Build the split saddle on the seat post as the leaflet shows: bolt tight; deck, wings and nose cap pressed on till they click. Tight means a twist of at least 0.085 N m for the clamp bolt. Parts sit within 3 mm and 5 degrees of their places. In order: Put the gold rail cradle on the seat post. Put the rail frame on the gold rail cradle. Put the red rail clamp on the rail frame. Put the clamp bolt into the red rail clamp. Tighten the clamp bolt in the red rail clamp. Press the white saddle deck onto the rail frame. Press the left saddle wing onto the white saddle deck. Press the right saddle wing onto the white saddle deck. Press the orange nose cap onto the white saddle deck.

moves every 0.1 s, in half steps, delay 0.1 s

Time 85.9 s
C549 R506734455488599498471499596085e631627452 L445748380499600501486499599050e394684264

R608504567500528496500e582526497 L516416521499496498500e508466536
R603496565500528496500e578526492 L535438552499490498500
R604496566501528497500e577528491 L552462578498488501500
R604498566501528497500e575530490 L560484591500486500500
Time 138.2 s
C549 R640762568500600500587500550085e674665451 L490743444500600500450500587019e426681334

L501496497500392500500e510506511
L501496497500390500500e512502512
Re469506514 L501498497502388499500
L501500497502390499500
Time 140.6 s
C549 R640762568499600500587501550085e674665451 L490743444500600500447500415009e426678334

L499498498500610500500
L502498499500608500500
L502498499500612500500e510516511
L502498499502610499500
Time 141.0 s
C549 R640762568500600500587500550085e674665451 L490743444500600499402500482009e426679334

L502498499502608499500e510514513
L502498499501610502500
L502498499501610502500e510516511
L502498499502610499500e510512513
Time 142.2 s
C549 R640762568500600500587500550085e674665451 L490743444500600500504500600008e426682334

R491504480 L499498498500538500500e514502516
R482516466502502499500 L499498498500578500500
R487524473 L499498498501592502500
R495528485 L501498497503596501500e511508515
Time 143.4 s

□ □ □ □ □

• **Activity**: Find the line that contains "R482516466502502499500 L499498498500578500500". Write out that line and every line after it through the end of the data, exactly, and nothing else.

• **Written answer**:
R482516466502502499500 L499498498500578500500
R487524473 L499498498501592502500
R495528485 L501498497503596501500e511508515
Time 143.4 s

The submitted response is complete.